What with the great crumbling sound emerging from Tripoli, we hear more talk about how we are marking the end of despotism in our world. It's easy to dismiss this kind of jabber as  euphoria; I'm willing to venture that the euphorics just might be onto something although they may not be saying what they saying.

Consider: what with Mabarak and Ben Ali gone, and Gaddafi in undisclosed location and the Great Ophthalmologist quaking in his contacts, we certainly are seeing something like a more-than-random decline in repressive authoritarianism.  But then take a look at the non-Arab granted that plenty of other governments are noto inimical to human well-being as the realms of the fallen dictators, still the evidence on governance even in benign countries stands, at least at the  moment, depressing.  Face it: Lula is gone; Singh has grown old; Merkel is a disappointment, Cameron is a lightweight and Ob--well, you can see where this is going.   Whoever we have in the spotlight, we don't have a Roosevelt of a Churchill or a deGaulle.  Hell, we don't even have an Eisennhower or an Adenauer.
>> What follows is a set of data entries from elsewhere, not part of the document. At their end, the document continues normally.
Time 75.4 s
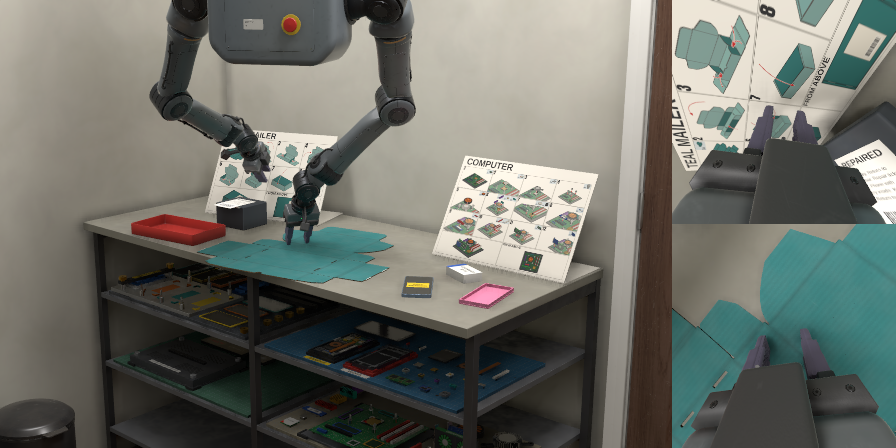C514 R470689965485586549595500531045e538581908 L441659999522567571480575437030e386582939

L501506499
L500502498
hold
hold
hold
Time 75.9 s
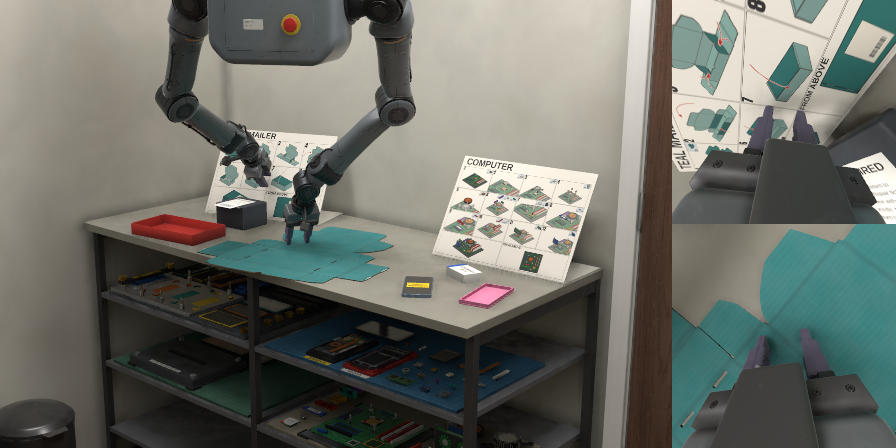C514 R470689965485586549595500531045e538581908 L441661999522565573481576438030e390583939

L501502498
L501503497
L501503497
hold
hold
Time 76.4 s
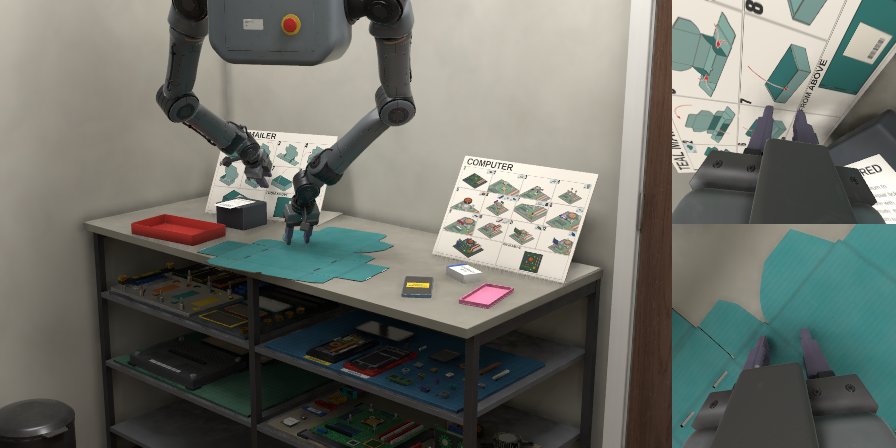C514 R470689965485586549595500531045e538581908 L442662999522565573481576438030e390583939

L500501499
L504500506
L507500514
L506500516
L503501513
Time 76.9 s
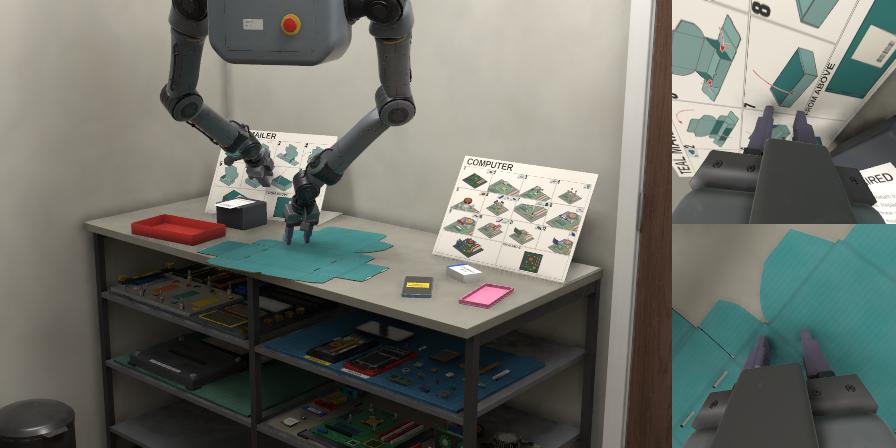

Could it be, in short, that we are entering into an age of entropic limbo where the elites can't repress like they did in the old days but they can't do much of anything else either?It's certainly the lament of so many in the first world who want Washington or Brussels (or maybe Tokyo, etc.) to just do something instead of just wandering around tripping over each other's coattails. But   what if tripping over each other's coattails is the New Normal, as both autocrats and democrats find themselves both descending into the same twilight blur?

Even if I am onto something here, I concede I've still got only the dimmest idea whence and whither.  I don't want to scream "it's the internet!" but it does seem that at least for the time being, new technology has taken trump cards out of the hands of traditional leadership, for good or ill.  My pessimistic self says--bah, any day now the powers will learn out to turn technology into their own weapon and lock us all down again.  My even more pessimistic self says--maybe they won't.  Maybe will wind up all subsisting in a kind of freedom, but perhaps the freedom last seen in the reign of Pepin the Short.

I'm probably back on another of my favorite themes here: good government is a luxury, in some sense a superior good.  Grant that mob rule is a perfect horror, still a society that has lost the capacity to make informed and rational collective decisions is a society that has lost something virtually beyond price. So if this is the dawning of a dark age--if indeed  the forces of barbarism really do surround us all--then I sure hope somebody is out there pulling that sword from that stone.

2 comments:

Ken Houghton said...

"Maybe will wind up all subsisting in a kind of freedom, but perhaps the freedom last seen in the reign of Pepin the Short."

Gotta find my corrrrrrner/Of the Skyyyyyyyyyyy.

Ebenezer Scrooge said...

Two words:
Italy
Japan
You don't need a credible government to have a credible system of governance. But I'll admit that a credible government sure helps.